By Paula Harrell
Both countries have shown the ability to accommodate and cooperate in the past. Can they do so again?
This year has seen a spate of retrospective analyses of the horrific war in Europe that began July 28 a century ago, so named the Great War for its unprecedented scale, death count, and destabilizing aftershocks reverberating as far as Asia. How this could have happened, should Britain have entered the war at all, and what was the ultimate meaning of the war are still the stuff of intense controversy and debate. The Britain-Japan-China part of the story, a sidelight to the war engulfing Europe, has gotten less attention. Yet it, too, begs for further explanation of policy choices and cascading consequences that led to a disastrous turn in East Asian politics in the decades to follow.

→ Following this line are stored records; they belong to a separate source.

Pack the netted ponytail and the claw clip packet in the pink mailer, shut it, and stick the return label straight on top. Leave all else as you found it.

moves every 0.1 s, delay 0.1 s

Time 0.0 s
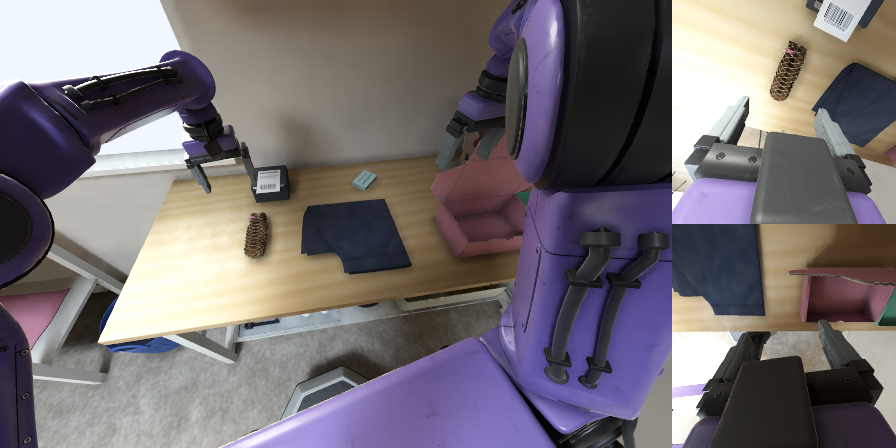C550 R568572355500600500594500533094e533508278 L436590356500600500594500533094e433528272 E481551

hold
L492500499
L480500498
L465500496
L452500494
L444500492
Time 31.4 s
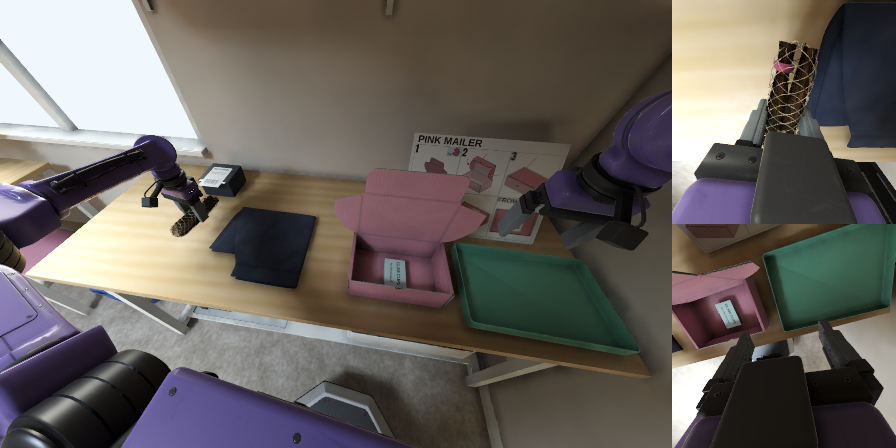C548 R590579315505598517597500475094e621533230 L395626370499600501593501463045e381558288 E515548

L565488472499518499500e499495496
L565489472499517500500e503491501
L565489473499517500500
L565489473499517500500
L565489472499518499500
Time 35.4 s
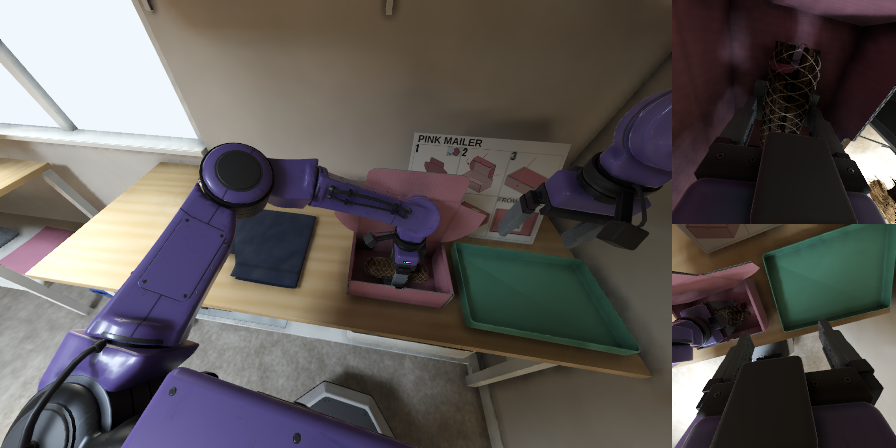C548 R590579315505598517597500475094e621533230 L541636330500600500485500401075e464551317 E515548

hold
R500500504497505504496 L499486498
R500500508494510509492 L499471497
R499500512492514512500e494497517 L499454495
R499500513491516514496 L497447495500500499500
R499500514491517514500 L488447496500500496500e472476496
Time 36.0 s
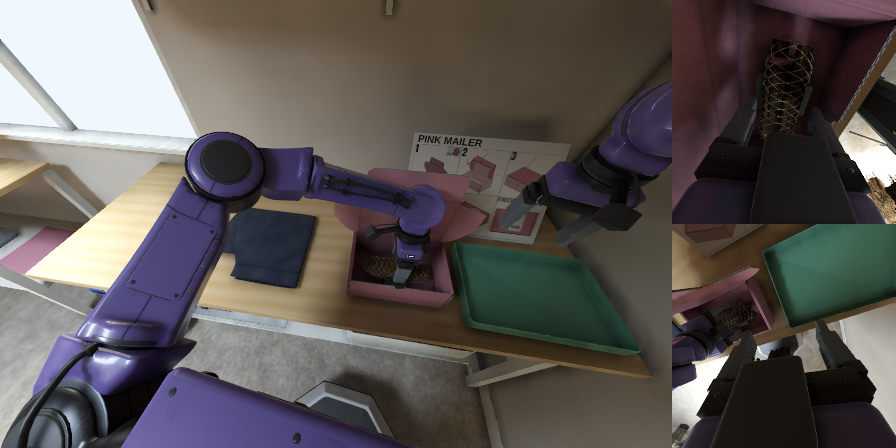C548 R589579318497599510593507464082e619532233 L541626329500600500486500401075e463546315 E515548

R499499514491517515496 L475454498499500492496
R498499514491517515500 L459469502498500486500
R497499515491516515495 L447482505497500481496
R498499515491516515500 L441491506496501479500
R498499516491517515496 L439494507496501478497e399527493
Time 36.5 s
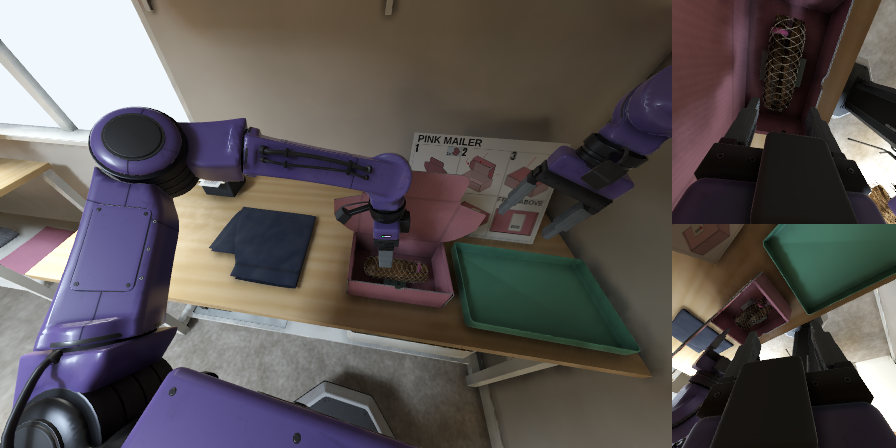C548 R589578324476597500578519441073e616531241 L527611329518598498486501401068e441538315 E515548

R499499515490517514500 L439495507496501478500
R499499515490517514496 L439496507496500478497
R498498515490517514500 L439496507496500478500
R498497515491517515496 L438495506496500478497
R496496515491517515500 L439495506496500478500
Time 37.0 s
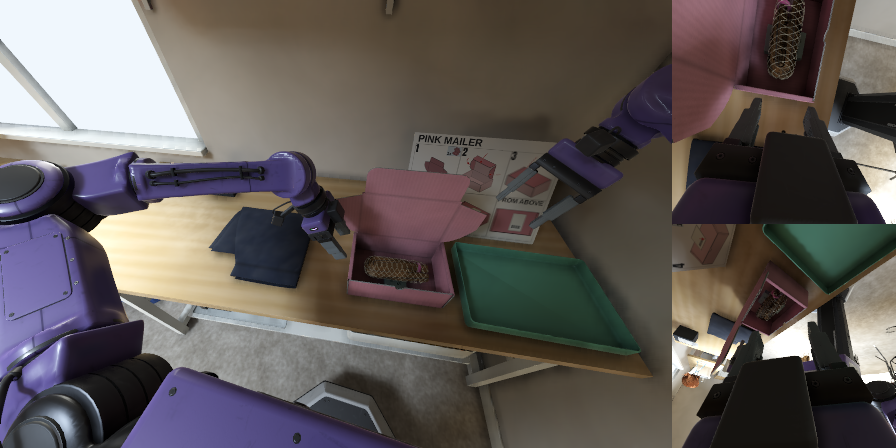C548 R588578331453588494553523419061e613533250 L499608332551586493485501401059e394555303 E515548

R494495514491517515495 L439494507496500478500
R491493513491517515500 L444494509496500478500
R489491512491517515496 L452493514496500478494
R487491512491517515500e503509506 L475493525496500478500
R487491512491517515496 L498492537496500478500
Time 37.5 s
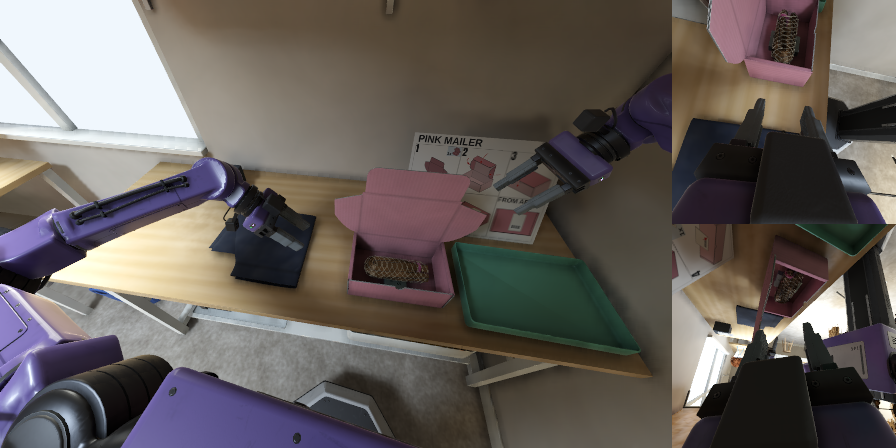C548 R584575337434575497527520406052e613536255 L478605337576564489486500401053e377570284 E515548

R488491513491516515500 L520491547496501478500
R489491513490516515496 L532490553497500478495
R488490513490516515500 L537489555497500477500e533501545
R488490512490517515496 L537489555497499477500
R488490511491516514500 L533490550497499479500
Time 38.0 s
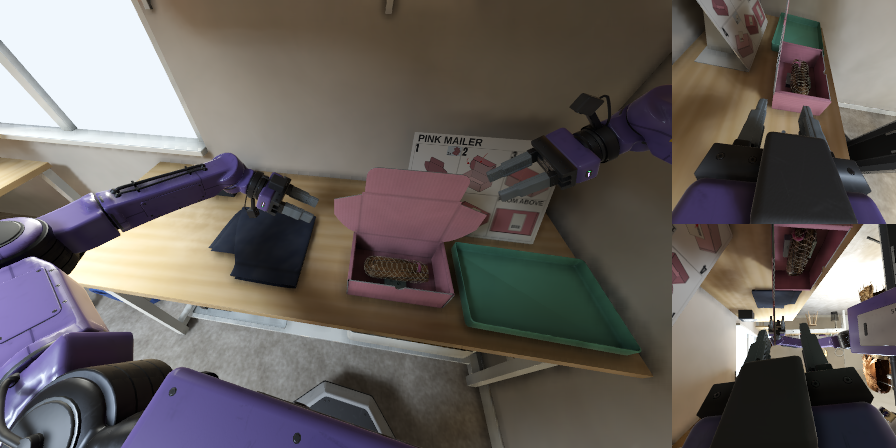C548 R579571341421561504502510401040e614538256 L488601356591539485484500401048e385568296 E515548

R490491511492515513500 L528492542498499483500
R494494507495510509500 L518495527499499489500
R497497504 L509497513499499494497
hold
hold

Britain and Japan in 1914 were linked by treaty obligations under the Anglo-Japanese Alliance (1902-1923), the first-ever reciprocal agreement between a Western and an Asian power. The relationship was already showing signs of strain, chiefly over access to the vast China market, but growing distrust took second place to immediate political calculations: for Britain, the promise of Japanese assistance to counter German naval power in the Pacific, on Japan’s part, assurances of British support in the takeover of German-leased territory in China. On these terms, Japan declared war on Germany just a few weeks after Britain decided to intervene on the side of France and Russia in early August. The payoff to Britain from its Asian ally came not in the Pacific but in the Mediterranean, where in 1917 Japanese destroyers provided protection to British merchant shipping. Japan reaped its reward in 1919 when the dealmakers at the Versailles Peace Conference recognized Japan’s claims to former German holdings in China, news that triggered widespread Chinese protests in early May. Indeed, in China May 7 became popularly known as “National Humiliation Day.”